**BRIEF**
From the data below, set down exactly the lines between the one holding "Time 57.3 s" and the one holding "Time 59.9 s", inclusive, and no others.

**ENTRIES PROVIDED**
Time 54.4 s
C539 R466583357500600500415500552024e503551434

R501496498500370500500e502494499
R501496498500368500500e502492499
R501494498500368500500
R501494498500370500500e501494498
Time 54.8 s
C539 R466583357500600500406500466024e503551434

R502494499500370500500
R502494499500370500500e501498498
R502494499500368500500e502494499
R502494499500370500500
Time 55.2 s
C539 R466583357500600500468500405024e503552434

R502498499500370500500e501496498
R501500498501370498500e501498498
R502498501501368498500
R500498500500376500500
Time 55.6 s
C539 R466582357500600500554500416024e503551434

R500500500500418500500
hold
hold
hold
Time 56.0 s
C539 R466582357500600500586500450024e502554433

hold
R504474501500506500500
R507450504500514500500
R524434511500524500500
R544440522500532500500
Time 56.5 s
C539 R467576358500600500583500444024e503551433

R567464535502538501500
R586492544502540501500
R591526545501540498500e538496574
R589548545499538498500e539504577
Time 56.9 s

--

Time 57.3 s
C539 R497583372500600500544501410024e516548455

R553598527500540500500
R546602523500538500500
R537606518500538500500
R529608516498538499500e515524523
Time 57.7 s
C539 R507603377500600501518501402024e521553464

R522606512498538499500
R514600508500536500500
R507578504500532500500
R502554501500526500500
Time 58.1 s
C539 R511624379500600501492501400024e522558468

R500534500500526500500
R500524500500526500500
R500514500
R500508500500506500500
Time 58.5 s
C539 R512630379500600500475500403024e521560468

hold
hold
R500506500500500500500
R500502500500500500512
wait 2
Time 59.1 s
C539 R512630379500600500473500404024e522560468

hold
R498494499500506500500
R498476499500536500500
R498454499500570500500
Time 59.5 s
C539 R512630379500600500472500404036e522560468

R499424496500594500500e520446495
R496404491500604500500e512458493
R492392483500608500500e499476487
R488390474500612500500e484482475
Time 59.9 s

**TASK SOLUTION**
Time 57.3 s
C539 R497583372500600500544501410024e516548455

R553598527500540500500
R546602523500538500500
R537606518500538500500
R529608516498538499500e515524523
Time 57.7 s
C539 R507603377500600501518501402024e521553464

R522606512498538499500
R514600508500536500500
R507578504500532500500
R502554501500526500500
Time 58.1 s
C539 R511624379500600501492501400024e522558468

R500534500500526500500
R500524500500526500500
R500514500
R500508500500506500500
Time 58.5 s
C539 R512630379500600500475500403024e521560468

hold
hold
R500506500500500500500
R500502500500500500512
wait 2
Time 59.1 s
C539 R512630379500600500473500404024e522560468

hold
R498494499500506500500
R498476499500536500500
R498454499500570500500
Time 59.5 s
C539 R512630379500600500472500404036e522560468

R499424496500594500500e520446495
R496404491500604500500e512458493
R492392483500608500500e499476487
R488390474500612500500e484482475
Time 59.9 s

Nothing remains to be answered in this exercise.